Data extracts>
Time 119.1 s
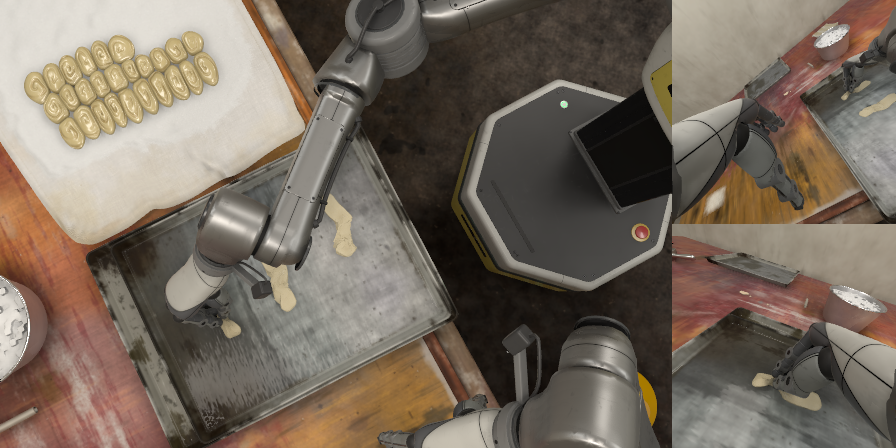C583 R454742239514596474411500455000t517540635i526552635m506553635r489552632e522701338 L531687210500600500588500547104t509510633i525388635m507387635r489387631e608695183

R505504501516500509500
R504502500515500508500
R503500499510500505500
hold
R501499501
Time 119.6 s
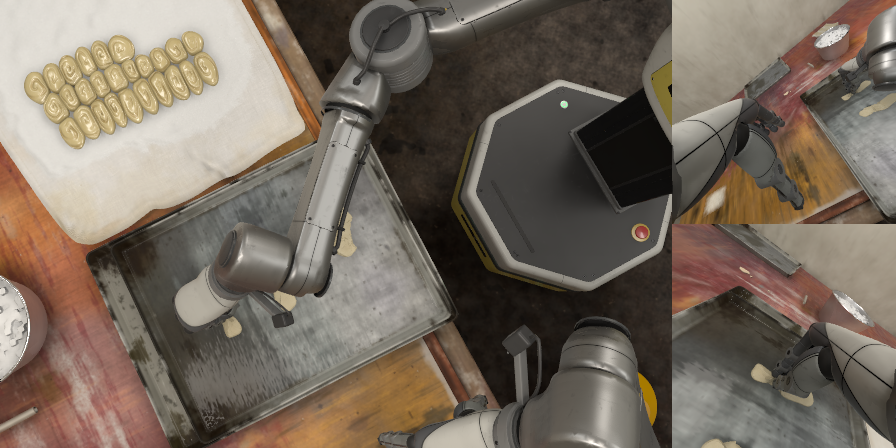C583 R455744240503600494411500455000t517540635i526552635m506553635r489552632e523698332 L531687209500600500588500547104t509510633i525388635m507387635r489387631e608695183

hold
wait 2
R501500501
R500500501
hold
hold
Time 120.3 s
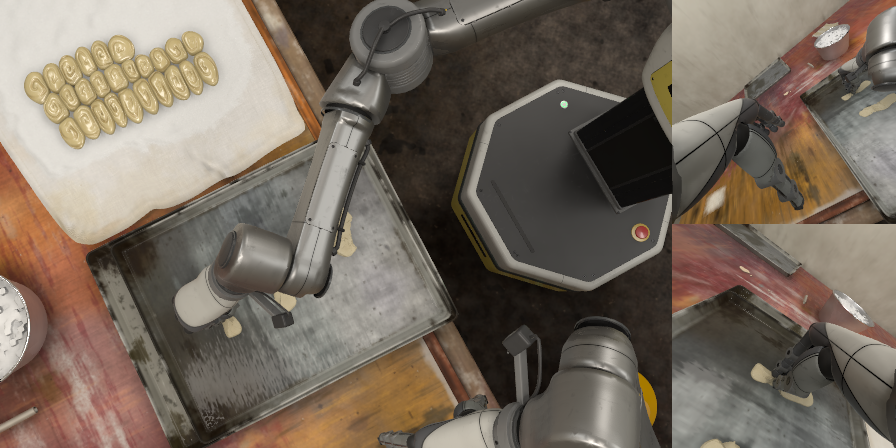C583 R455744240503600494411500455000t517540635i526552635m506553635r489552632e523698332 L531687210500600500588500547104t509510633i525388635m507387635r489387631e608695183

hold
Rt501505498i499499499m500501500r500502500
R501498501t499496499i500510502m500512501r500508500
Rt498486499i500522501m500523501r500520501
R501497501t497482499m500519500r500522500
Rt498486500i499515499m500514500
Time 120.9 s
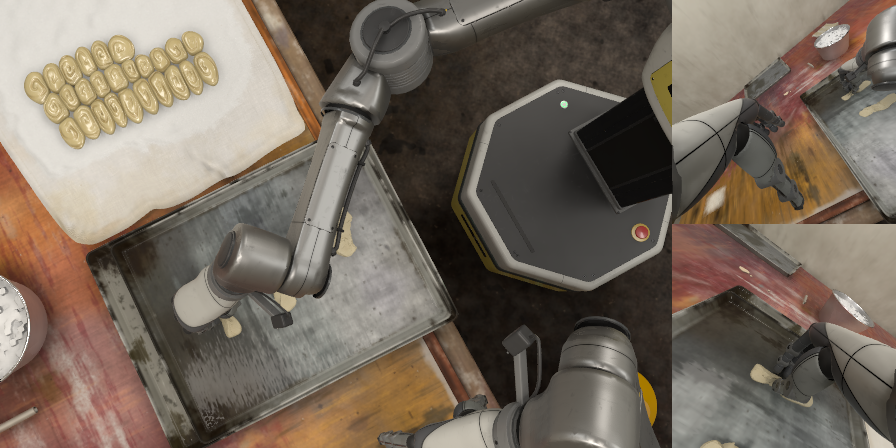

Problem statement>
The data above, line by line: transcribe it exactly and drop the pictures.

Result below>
Time 119.1 s
C583 R454742239514596474411500455000t517540635i526552635m506553635r489552632e522701338 L531687210500600500588500547104t509510633i525388635m507387635r489387631e608695183

R505504501516500509500
R504502500515500508500
R503500499510500505500
hold
R501499501
Time 119.6 s
C583 R455744240503600494411500455000t517540635i526552635m506553635r489552632e523698332 L531687209500600500588500547104t509510633i525388635m507387635r489387631e608695183

hold
wait 2
R501500501
R500500501
hold
hold
Time 120.3 s
C583 R455744240503600494411500455000t517540635i526552635m506553635r489552632e523698332 L531687210500600500588500547104t509510633i525388635m507387635r489387631e608695183

hold
Rt501505498i499499499m500501500r500502500
R501498501t499496499i500510502m500512501r500508500
Rt498486499i500522501m500523501r500520501
R501497501t497482499m500519500r500522500
Rt498486500i499515499m500514500
Time 120.9 s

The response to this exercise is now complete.